For clarity, I’ve also written the algorithm in Python:

# n: sequence length
# S: the sequence
# s: the integer value which each sequence sums to

# The computed index, starts at 0
v = 0

# algorithm: Consider each element of the sequence S as a subsequence,
#  where each element is an increasingly smaller subsequence.
#  By summing together the indices of each subsequence, we get the
#  index of the whole sequence.

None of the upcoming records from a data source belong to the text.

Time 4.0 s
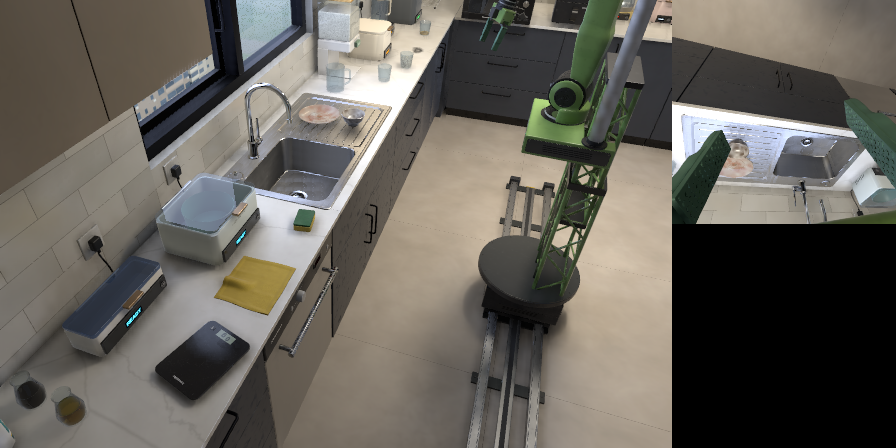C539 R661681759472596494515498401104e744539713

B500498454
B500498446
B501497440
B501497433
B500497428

We start with the longest subsequence.
for i in range(n - 1):
    # l: Max index of subsequence that sums to n minus whatever we've seen so far
    l = comb((s) + (n - i - 1), s) 
    # r: Like l, but for sequences that sum to current minus S[i], the element we are considering
    r = comb((s - S[i]) + (n - i - 1), s - S[i])
    # Add l-r, the index of the part of the sequence we've seen so far
    v += ( l - r )
    # Subtract the current sequence element from current sum
    s -= S[i]

Implementation#

To implement this algorithm efficiently in a shader, we need to pre-compute binomial coefficients into a texture:

function buildBinomial() {
    const data = new Uint32Array(32 * 32);
    data.fill(0);
    for (let n = 0; n < 32; n++) {
        for (let k = 0; k < 32; k++) {
            data[k * 32 + n] = binomial(n, k);
        }
    }
    const binomialTex = this.gl.createTexture();
    this.gl.bindTexture(this.gl.TEXTURE_2D, binomialTex);
    // We use 32-bit unsigned integers because we need to store large numbers
    this.gl.texImage2D(this.gl.TEXTURE_2D, 0, this.gl.R32UI, 32, 32, 0, this.gl.RED_INTEGER, this.gl.UNSIGNED_INT, data);
}

We access the texture like this, using texelFetch():

#version 300 es

uniform highp usampler2D uBinomial

// Returns binomial coefficient (n choose k) from precompute texture
int binomial(int n, int k) {
    return int(texelFetch(uBinomial, ivec2(n, k), 0).r);
}

Finally, we have everything we need for the final shader!

// simulate.frag
#version 300 es
precision mediump float;

uniform highp usampler2D uSim;   // Input states texture
uniform highp usampler2D uRule;      // The cellular automata rule
uniform highp usampler2D uBinomial;  // Precomputed binomial coefficents
uniform vec2 uSize;                  // Size of simulation canvas in pixels
uniform int uStates;                 // Number of states in this rule (MAX 14)
uniform int uSubIndices;             // Number pf subrule indices

in vec2 vTextureCoord;

out uvec3 fragColor;

// Returns binomial coefficient (n choose k) from precompute texture
int binomial(int n, int k) {
    return int(texelFetch(uBinomial, ivec2(n, k), 0).r);
}

void main(void) {
    int curstate = int(texture(uSim, vTextureCoord).r);

    // Neighbor counts by state index
    int N[14] = int[](0, 0, 0, 0, 0, 0, 0, 0, 0, 0, 0, 0, 0, 0);
    N[curstate] = -1;

    // Determine neighbor counts
    for (int x = -1; x <= 1; x += 1) {
        for (int y = -1; y <= 1; y += 1) {
            uint i = texture(uSim, vTextureCoord + (vec2(x, y) / uSize)).r;
            N[i] += 1;
        }
    }

    // Determine the index of the integer sequence formed by the neighbor counts
    int seqIndex = 0;
    int s = 8;
    for (int i = 0; i < 13; i++) {
        if (N[i] > 0) {
            int x = uStates - i - 1;
            seqIndex += binomial(s + x, s) - binomial(s - N[i] + x, s - N[i]);
            s -= N[i];
        }
    }
    // Compute final index into rule tex given current state and neighbor states
    int ruleIndex = curstate * uSubIndices + seqIndex;
    // Convert 1D rule index into 2D coordinate into rule texture
    uint newstate = texelFetch(uRule, ivec2(ruleIndex % 1024, ruleIndex / 1024), 0).r;

    fragColor = uvec3(newstate);
}

Now we have a working shader that simulates arbitrary multi-state cellular automatons! You can see a live demo here, and all the source code here.